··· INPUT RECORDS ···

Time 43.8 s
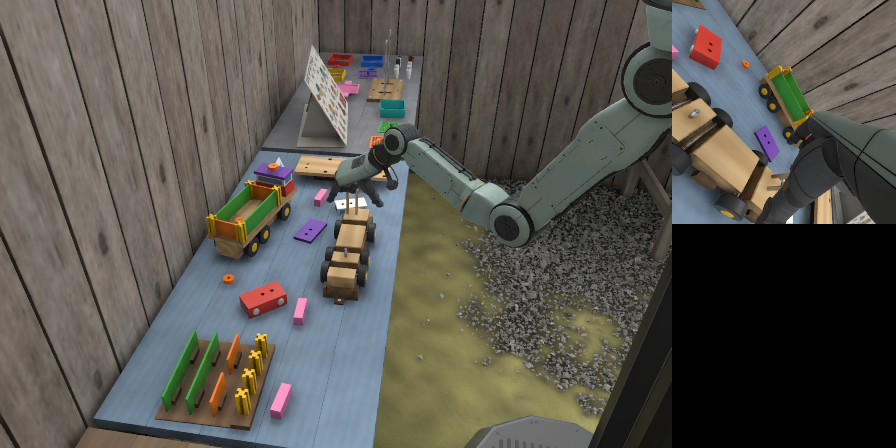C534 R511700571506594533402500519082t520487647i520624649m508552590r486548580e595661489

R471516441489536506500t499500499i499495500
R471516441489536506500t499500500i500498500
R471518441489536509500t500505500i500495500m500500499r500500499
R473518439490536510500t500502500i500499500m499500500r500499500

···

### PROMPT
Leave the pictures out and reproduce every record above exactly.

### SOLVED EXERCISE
Time 43.8 s
C534 R511700571506594533402500519082t520487647i520624649m508552590r486548580e595661489

R471516441489536506500t499500499i499495500
R471516441489536506500t499500500i500498500
R471518441489536509500t500505500i500495500m500500499r500500499
R473518439490536510500t500502500i500499500m499500500r500499500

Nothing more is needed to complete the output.